Thank you VERY much indeed for your reply. Let me describe what I am trying to make. We are helping people with Dementia remember (or be reminded really) to shut their doors though a series of sensors that detect door close/open, swing and ambient temperature. I have made a little LED Hub on ESP32 with a RFM69 and version with RM95- commonly available low power radio and Lora Transmitters) and want the device to work:
Point to point sending messages just to this hub
LoRaWAN/TTN - so that as we make more of these then we can pass info via a web interface to the head nurse.

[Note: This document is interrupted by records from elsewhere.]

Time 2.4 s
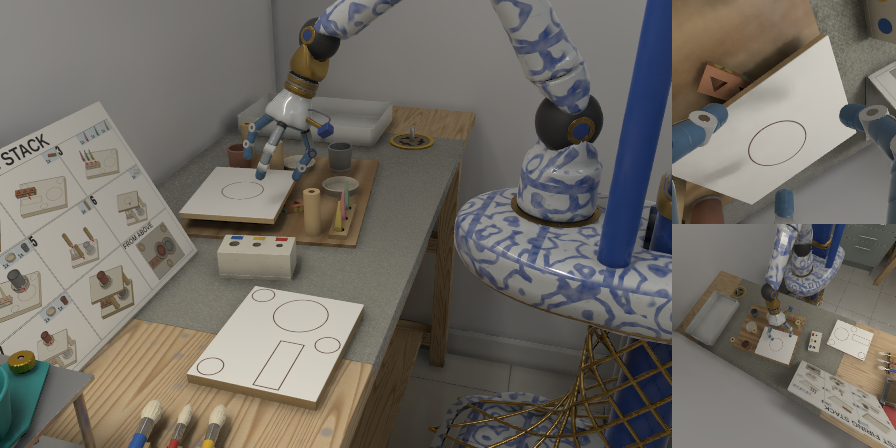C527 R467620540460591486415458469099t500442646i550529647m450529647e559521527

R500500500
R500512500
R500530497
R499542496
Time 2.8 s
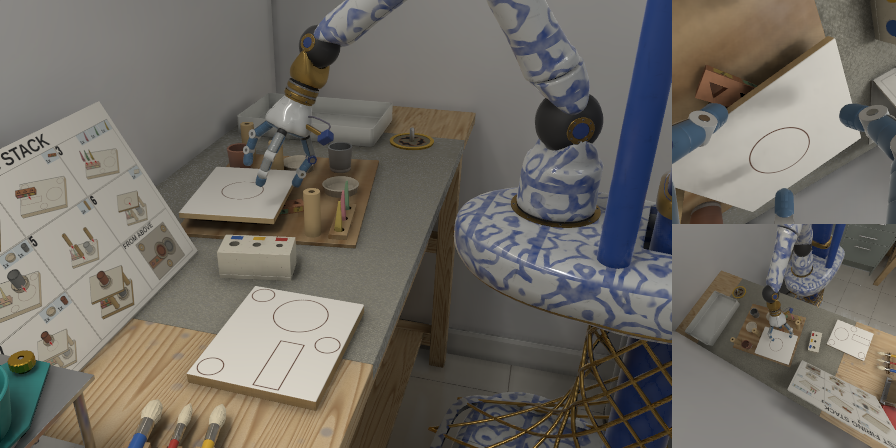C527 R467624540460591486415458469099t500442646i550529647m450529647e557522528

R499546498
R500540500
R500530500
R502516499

I want to make 50 of these and need to keep the BOM cost down. I already have one functioning using an ATMEGA328p MCU with the above radios and get a sleep current of 4uA. However I need to switch out the MCU and the STM32WL works in all other respects. There are three problems:
Power - I want to use an CR2032 with minimum protection circuitary(buck/bost converter is lovely but expenive, hard to get hold of, and potential soldering nightmare) and achieve same if not better sleep current than 4uA. I know this is possible in spades with ST32WL but seems to come at the cost of additional components. The device only need to transmit and only receive once when it gets the downlink message at registration (for Lora version).
Antenna - I want to use a chip antenna like to the one of the Generic Node.
Board size - board must be 30mm x 35mm (space left for antenna marked in Grey is 23.5x10.5mm based on generic node)
So after minimising components, do I need to leave same space between the the STM32WL and start of board like in the Generic node - from top of MCU to start of antenna space is about 18mm, does this mean that I can’t design a chip an efficient antenna based design with my design constraints. Any help would be really appreciated.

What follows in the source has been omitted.